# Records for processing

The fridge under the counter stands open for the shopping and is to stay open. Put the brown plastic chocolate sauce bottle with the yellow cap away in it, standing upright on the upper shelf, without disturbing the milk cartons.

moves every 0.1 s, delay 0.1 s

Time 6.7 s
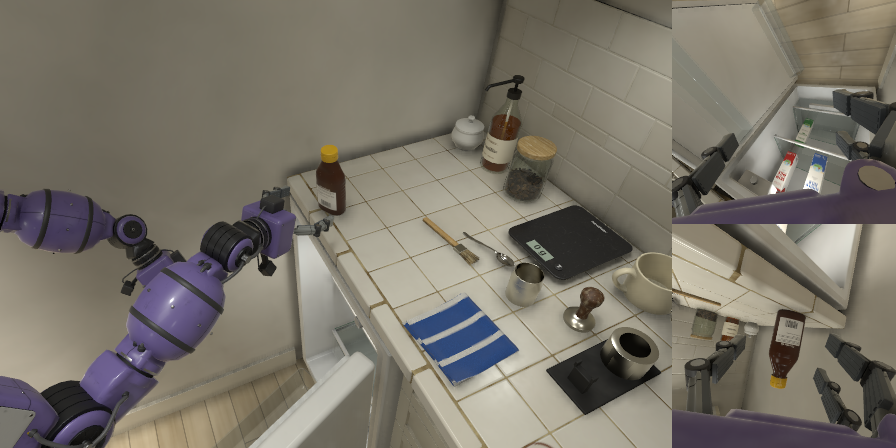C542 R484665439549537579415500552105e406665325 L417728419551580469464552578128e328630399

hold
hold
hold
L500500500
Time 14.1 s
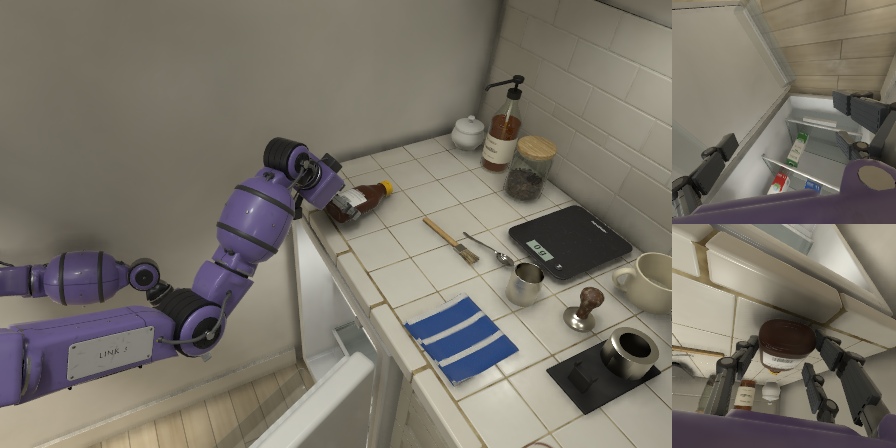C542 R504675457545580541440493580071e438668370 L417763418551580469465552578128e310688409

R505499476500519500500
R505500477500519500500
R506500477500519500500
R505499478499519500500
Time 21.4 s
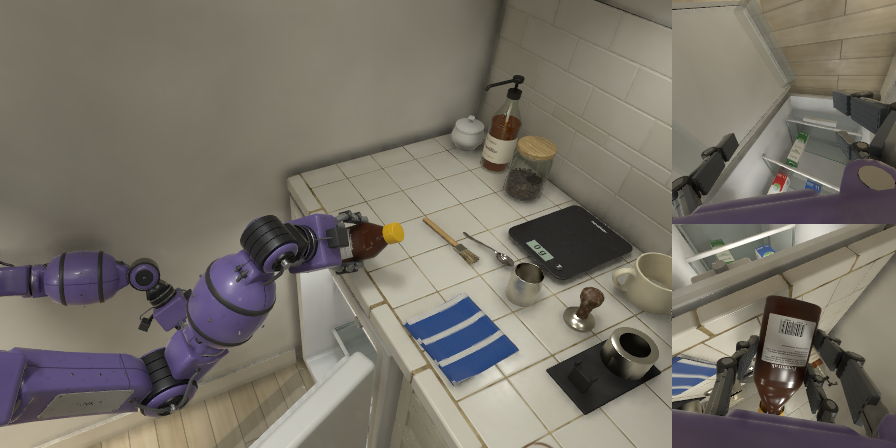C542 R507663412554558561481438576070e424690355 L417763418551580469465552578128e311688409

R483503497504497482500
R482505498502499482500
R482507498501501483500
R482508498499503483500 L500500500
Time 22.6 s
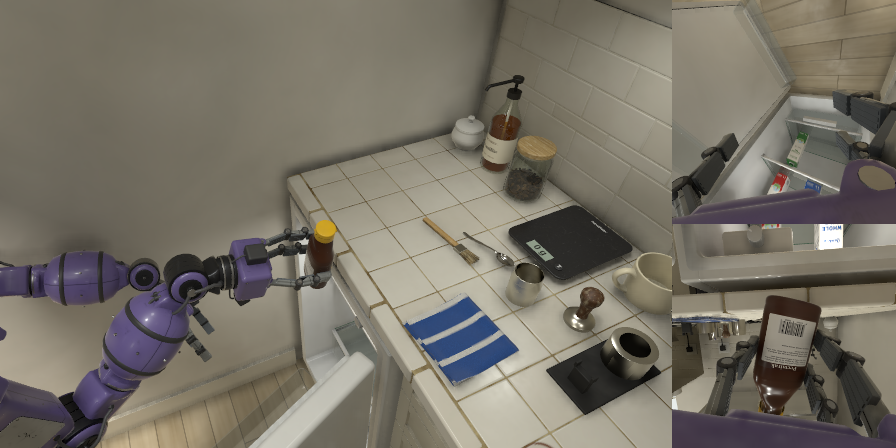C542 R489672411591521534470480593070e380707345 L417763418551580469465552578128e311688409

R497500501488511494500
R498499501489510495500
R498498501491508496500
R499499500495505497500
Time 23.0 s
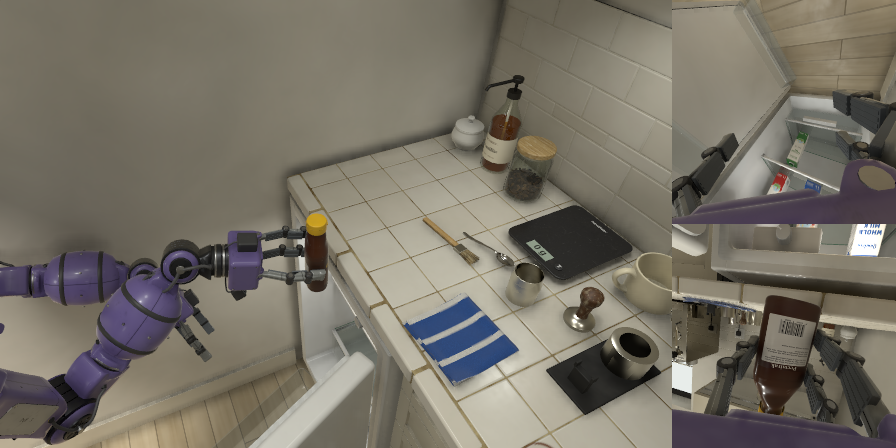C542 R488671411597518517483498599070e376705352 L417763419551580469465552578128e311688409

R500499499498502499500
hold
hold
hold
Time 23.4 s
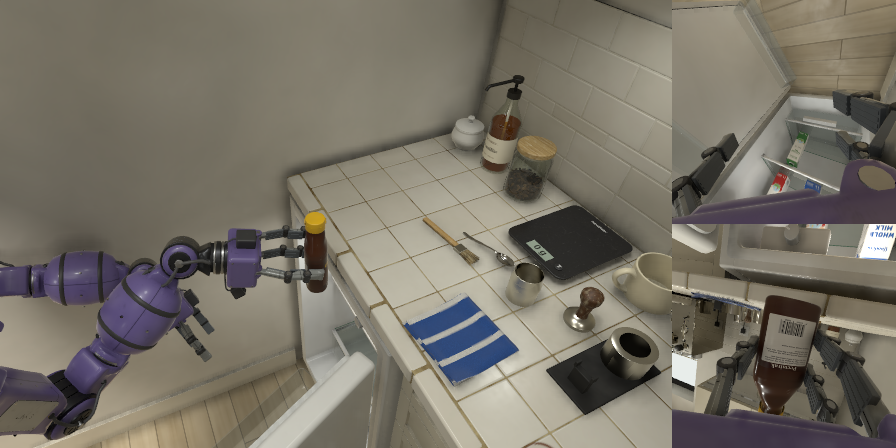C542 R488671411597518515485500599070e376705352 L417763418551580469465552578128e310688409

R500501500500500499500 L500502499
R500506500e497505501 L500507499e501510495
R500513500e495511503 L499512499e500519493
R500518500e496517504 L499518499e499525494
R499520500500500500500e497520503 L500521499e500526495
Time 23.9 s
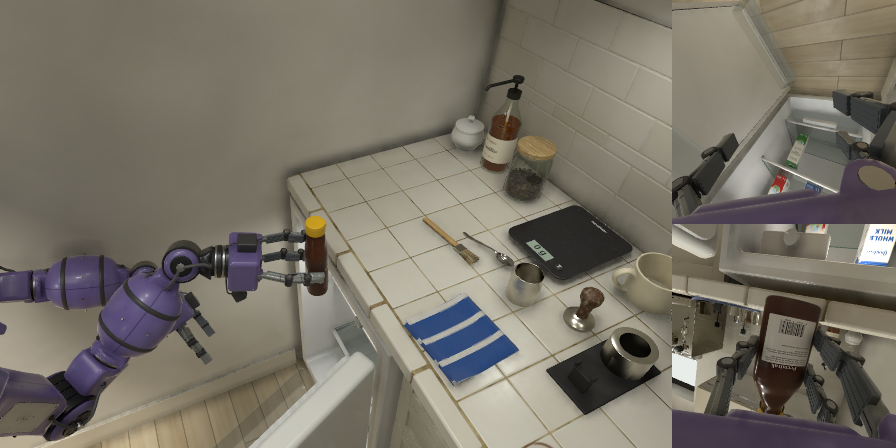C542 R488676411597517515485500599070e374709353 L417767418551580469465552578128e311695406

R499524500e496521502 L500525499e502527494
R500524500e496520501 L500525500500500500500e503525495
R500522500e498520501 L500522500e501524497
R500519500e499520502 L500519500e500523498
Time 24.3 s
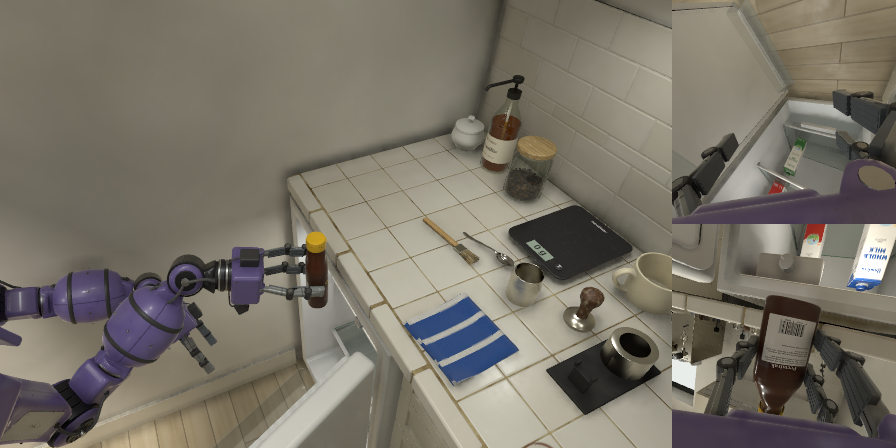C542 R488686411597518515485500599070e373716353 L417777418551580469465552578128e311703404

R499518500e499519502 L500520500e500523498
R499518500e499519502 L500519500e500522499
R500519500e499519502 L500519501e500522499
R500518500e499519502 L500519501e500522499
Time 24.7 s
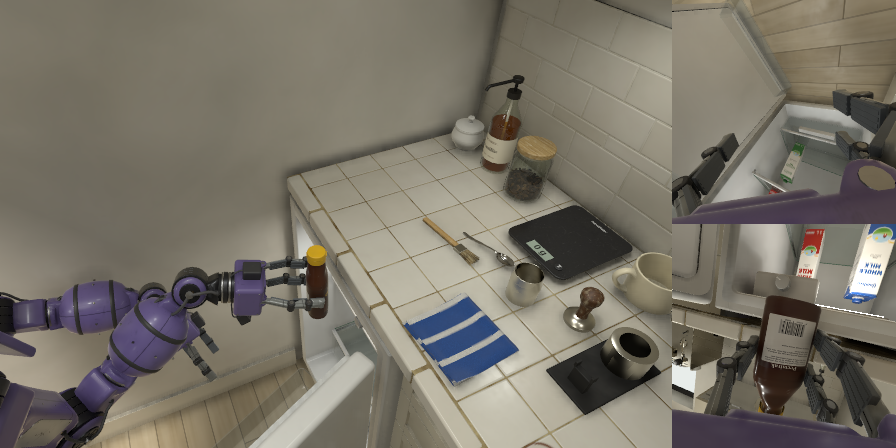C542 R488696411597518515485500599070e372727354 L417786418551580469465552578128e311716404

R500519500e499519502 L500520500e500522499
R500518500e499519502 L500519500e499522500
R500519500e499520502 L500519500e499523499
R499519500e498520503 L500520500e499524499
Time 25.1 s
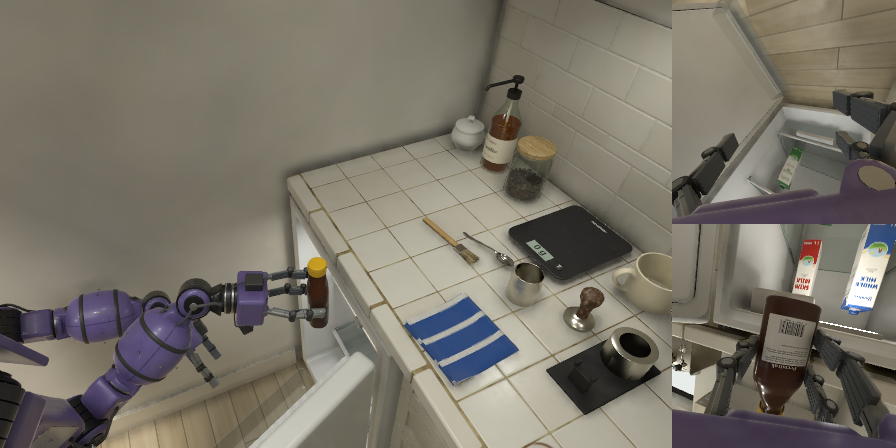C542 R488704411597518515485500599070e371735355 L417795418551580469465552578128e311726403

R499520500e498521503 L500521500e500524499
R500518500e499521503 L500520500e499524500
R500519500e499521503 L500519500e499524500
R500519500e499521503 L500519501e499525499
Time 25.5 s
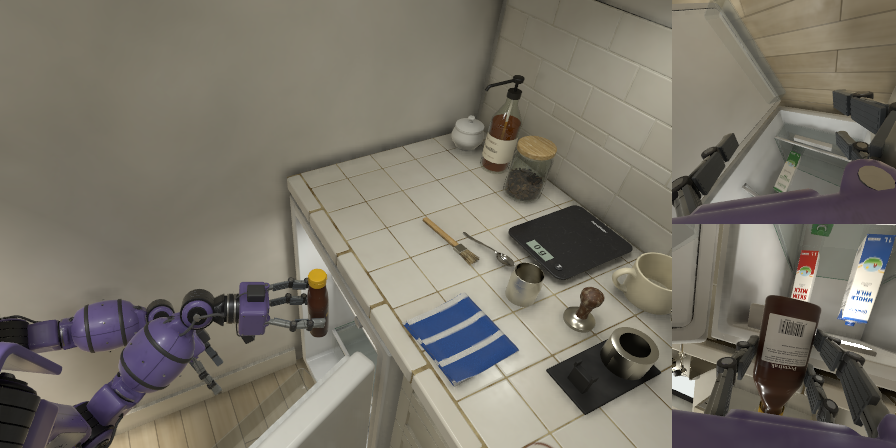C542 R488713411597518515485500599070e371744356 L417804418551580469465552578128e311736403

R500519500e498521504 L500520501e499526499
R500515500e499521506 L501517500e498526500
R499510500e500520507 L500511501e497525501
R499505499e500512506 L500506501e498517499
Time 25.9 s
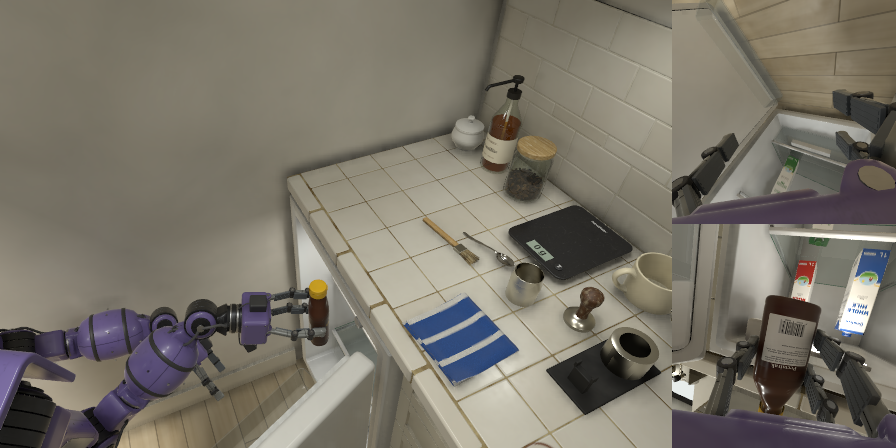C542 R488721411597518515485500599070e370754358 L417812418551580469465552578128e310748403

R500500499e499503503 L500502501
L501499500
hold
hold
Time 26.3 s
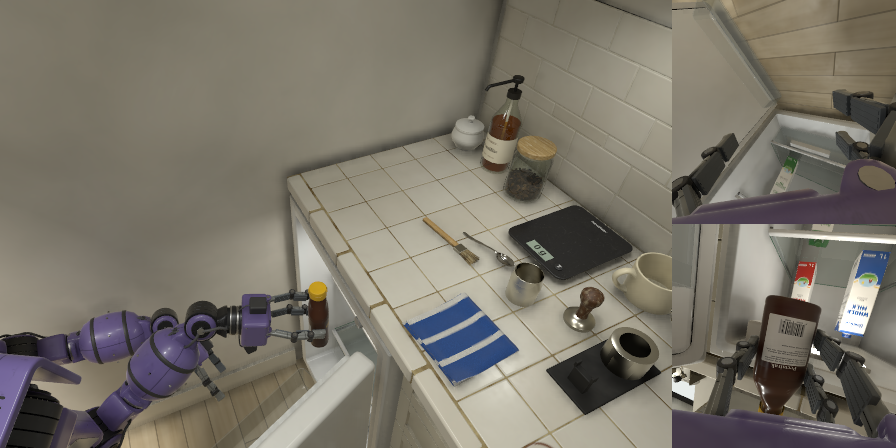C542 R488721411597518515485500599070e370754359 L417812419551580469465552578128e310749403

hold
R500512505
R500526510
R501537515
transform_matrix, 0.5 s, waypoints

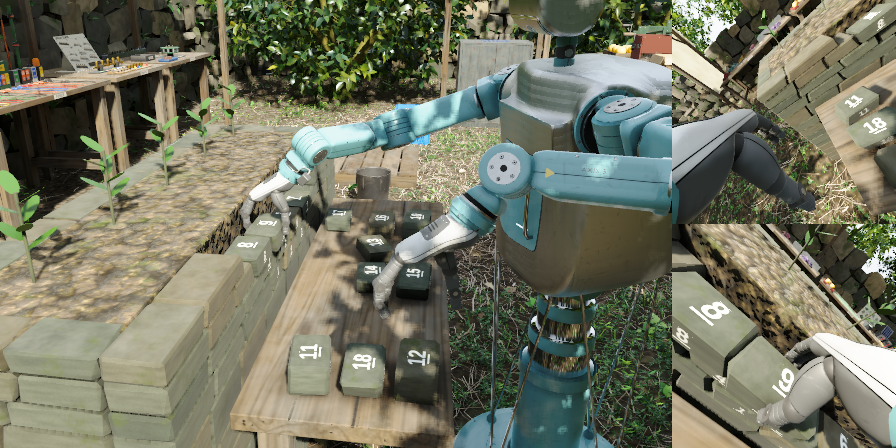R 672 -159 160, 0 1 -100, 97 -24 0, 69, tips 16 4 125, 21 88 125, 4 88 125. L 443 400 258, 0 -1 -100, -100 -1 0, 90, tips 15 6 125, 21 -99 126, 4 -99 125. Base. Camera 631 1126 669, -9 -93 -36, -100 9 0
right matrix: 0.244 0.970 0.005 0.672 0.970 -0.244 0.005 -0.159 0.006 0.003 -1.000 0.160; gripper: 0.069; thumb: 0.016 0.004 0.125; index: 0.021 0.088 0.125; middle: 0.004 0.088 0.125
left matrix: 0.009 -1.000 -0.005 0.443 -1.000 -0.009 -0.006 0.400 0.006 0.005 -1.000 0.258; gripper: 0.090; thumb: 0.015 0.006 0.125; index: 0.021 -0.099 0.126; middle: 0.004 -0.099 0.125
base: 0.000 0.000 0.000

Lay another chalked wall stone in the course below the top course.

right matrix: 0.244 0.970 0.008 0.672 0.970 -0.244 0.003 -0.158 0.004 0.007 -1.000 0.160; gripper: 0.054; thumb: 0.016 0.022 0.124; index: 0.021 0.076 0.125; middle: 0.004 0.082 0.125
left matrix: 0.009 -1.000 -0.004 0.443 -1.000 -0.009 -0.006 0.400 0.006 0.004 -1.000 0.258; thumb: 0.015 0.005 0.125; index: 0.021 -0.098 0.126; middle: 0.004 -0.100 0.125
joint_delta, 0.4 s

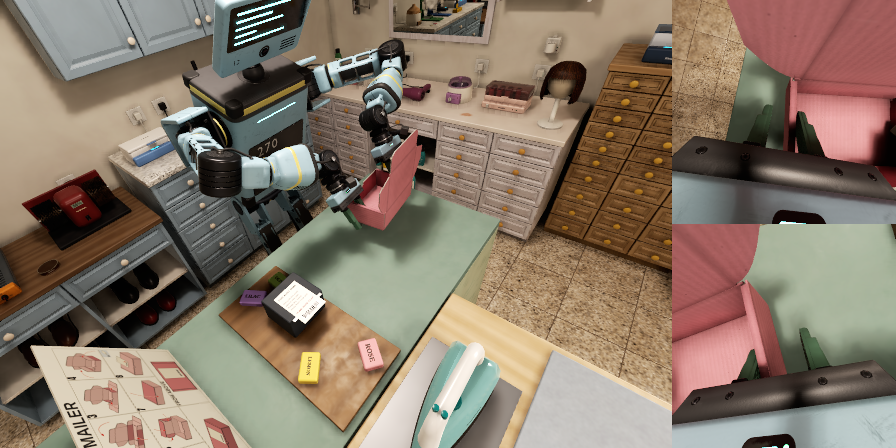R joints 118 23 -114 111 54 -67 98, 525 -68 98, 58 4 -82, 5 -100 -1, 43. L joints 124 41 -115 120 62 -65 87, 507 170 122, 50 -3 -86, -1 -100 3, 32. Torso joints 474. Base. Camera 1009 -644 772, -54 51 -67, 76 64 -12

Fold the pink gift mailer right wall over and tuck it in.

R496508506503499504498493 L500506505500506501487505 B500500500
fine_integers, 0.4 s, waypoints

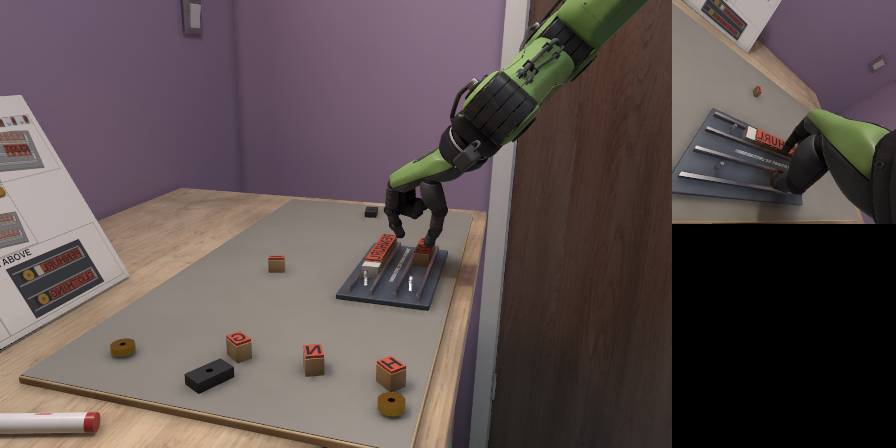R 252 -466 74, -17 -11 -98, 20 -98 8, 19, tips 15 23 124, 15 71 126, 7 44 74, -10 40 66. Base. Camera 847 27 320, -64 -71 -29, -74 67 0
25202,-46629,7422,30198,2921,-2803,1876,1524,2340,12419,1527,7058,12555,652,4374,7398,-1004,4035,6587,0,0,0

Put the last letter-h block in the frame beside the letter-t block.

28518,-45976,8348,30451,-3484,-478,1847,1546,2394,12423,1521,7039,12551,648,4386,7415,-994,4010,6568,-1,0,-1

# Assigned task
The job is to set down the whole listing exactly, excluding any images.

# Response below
The fridge under the counter stands open for the shopping and is to stay open. Put the brown plastic chocolate sauce bottle with the yellow cap away in it, standing upright on the upper shelf, without disturbing the milk cartons.

moves every 0.1 s, delay 0.1 s

Time 6.7 s
C542 R484665439549537579415500552105e406665325 L417728419551580469464552578128e328630399

hold
hold
hold
L500500500
Time 14.1 s
C542 R504675457545580541440493580071e438668370 L417763418551580469465552578128e310688409

R505499476500519500500
R505500477500519500500
R506500477500519500500
R505499478499519500500
Time 21.4 s
C542 R507663412554558561481438576070e424690355 L417763418551580469465552578128e311688409

R483503497504497482500
R482505498502499482500
R482507498501501483500
R482508498499503483500 L500500500
Time 22.6 s
C542 R489672411591521534470480593070e380707345 L417763418551580469465552578128e311688409

R497500501488511494500
R498499501489510495500
R498498501491508496500
R499499500495505497500
Time 23.0 s
C542 R488671411597518517483498599070e376705352 L417763419551580469465552578128e311688409

R500499499498502499500
hold
hold
hold
Time 23.4 s
C542 R488671411597518515485500599070e376705352 L417763418551580469465552578128e310688409

R500501500500500499500 L500502499
R500506500e497505501 L500507499e501510495
R500513500e495511503 L499512499e500519493
R500518500e496517504 L499518499e499525494
R499520500500500500500e497520503 L500521499e500526495
Time 23.9 s
C542 R488676411597517515485500599070e374709353 L417767418551580469465552578128e311695406

R499524500e496521502 L500525499e502527494
R500524500e496520501 L500525500500500500500e503525495
R500522500e498520501 L500522500e501524497
R500519500e499520502 L500519500e500523498
Time 24.3 s
C542 R488686411597518515485500599070e373716353 L417777418551580469465552578128e311703404

R499518500e499519502 L500520500e500523498
R499518500e499519502 L500519500e500522499
R500519500e499519502 L500519501e500522499
R500518500e499519502 L500519501e500522499
Time 24.7 s
C542 R488696411597518515485500599070e372727354 L417786418551580469465552578128e311716404

R500519500e499519502 L500520500e500522499
R500518500e499519502 L500519500e499522500
R500519500e499520502 L500519500e499523499
R499519500e498520503 L500520500e499524499
Time 25.1 s
C542 R488704411597518515485500599070e371735355 L417795418551580469465552578128e311726403

R499520500e498521503 L500521500e500524499
R500518500e499521503 L500520500e499524500
R500519500e499521503 L500519500e499524500
R500519500e499521503 L500519501e499525499
Time 25.5 s
C542 R488713411597518515485500599070e371744356 L417804418551580469465552578128e311736403

R500519500e498521504 L500520501e499526499
R500515500e499521506 L501517500e498526500
R499510500e500520507 L500511501e497525501
R499505499e500512506 L500506501e498517499
Time 25.9 s
C542 R488721411597518515485500599070e370754358 L417812418551580469465552578128e310748403

R500500499e499503503 L500502501
L501499500
hold
hold
Time 26.3 s
C542 R488721411597518515485500599070e370754359 L417812419551580469465552578128e310749403

hold
R500512505
R500526510
R501537515
transform_matrix, 0.5 s, waypoints

R 672 -159 160, 0 1 -100, 97 -24 0, 69, tips 16 4 125, 21 88 125, 4 88 125. L 443 400 258, 0 -1 -100, -100 -1 0, 90, tips 15 6 125, 21 -99 126, 4 -99 125. Base. Camera 631 1126 669, -9 -93 -36, -100 9 0
right matrix: 0.244 0.970 0.005 0.672 0.970 -0.244 0.005 -0.159 0.006 0.003 -1.000 0.160; gripper: 0.069; thumb: 0.016 0.004 0.125; index: 0.021 0.088 0.125; middle: 0.004 0.088 0.125
left matrix: 0.009 -1.000 -0.005 0.443 -1.000 -0.009 -0.006 0.400 0.006 0.005 -1.000 0.258; gripper: 0.090; thumb: 0.015 0.006 0.125; index: 0.021 -0.099 0.126; middle: 0.004 -0.099 0.125
base: 0.000 0.000 0.000

Lay another chalked wall stone in the course below the top course.

right matrix: 0.244 0.970 0.008 0.672 0.970 -0.244 0.003 -0.158 0.004 0.007 -1.000 0.160; gripper: 0.054; thumb: 0.016 0.022 0.124; index: 0.021 0.076 0.125; middle: 0.004 0.082 0.125
left matrix: 0.009 -1.000 -0.004 0.443 -1.000 -0.009 -0.006 0.400 0.006 0.004 -1.000 0.258; thumb: 0.015 0.005 0.125; index: 0.021 -0.098 0.126; middle: 0.004 -0.100 0.125
joint_delta, 0.4 s

R joints 118 23 -114 111 54 -67 98, 525 -68 98, 58 4 -82, 5 -100 -1, 43. L joints 124 41 -115 120 62 -65 87, 507 170 122, 50 -3 -86, -1 -100 3, 32. Torso joints 474. Base. Camera 1009 -644 772, -54 51 -67, 76 64 -12

Fold the pink gift mailer right wall over and tuck it in.

R496508506503499504498493 L500506505500506501487505 B500500500
fine_integers, 0.4 s, waypoints

R 252 -466 74, -17 -11 -98, 20 -98 8, 19, tips 15 23 124, 15 71 126, 7 44 74, -10 40 66. Base. Camera 847 27 320, -64 -71 -29, -74 67 0
25202,-46629,7422,30198,2921,-2803,1876,1524,2340,12419,1527,7058,12555,652,4374,7398,-1004,4035,6587,0,0,0

Put the last letter-h block in the frame beside the letter-t block.

28518,-45976,8348,30451,-3484,-478,1847,1546,2394,12423,1521,7039,12551,648,4386,7415,-994,4010,6568,-1,0,-1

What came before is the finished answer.